The implementation of this regulation is expected to create major changes in the refining market. One of the most anticipated changes is that the complex and flexible refineries in the Middle East may flourish and make better profit margins. The implementation of the decision gives refiners an opportunity to position themselves on the profitable side of a major shift taking place in the market.For example, ADNOC is well-positioned to benefit from the IMO 2020 sulphur regulations, as the company has complex refining facilities that can process cheaper heavy crude, while maximising output of distillates.
It is worth mentioning here the statement of Abdulaziz Abdulla Alhajri, director, Downstream Directorate, ADNOC, during an interview given to Refining & Petrochemicals Middle East in October 2018: “The Carbon Black and Delayed Coker Project announced in Q3-2018 will strengthen our ability to market and sell marine fuels, following the International Marine Organization’s decision to reduce the sulphur content in marine fuels to 0.5% by 2020. Our CFP (Crude Flexibility Project) will be able to process heavy crude to produce high-value products. ADNOC will produce zero sulphur content bunker fuels by 2020.”On the other hand, it is a fact that all the refineries in the Middle East are not complex. The IMO regulation will have a negative impact on the profits of refineries producing high sulphur fuel oil (HSFO) as its price will definitely drop since it is non-compliant with the IMO sulphur cap. There are many refineries with high HSFO production and low desulphurisation capacity in the Middle East. These refineries will clearly suffer in margins because of the IMO regulation.

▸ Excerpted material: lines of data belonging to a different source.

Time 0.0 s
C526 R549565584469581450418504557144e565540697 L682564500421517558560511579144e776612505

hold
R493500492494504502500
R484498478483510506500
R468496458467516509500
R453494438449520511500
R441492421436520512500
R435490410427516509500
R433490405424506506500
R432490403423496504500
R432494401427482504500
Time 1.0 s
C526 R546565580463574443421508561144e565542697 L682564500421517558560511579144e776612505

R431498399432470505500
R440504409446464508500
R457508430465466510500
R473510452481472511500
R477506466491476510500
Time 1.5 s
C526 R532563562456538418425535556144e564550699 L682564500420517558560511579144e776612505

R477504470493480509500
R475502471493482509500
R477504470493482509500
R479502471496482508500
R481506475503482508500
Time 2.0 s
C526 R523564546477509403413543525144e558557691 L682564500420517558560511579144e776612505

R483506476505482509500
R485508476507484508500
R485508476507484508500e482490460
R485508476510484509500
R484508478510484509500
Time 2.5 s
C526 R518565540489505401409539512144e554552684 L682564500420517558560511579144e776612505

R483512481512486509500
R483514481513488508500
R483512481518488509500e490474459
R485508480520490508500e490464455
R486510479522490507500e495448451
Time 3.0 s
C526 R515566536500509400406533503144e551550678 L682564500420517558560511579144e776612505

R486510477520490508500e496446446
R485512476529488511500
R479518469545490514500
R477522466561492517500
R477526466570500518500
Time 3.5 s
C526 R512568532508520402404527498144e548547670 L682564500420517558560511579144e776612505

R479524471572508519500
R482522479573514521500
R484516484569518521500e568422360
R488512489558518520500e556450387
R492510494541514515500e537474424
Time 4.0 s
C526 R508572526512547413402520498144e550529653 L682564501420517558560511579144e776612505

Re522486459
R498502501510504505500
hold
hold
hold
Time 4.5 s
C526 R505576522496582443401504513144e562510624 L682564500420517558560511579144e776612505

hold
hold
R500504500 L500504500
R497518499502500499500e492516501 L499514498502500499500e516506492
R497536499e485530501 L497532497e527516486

The IMO regulation forces a significant investment on refiners. By integrating deep conversion processes into their asset configuration, refiners are adopting the most suitable strategies to minimise high HSFO production. As a result, the IMO sulphur cap is going to trigger major investments into the refining business.
As forecasted by many experts, the period from 2020 to 2025 is likely to witness some turbulence with potential volatility in terms of margins for refiners.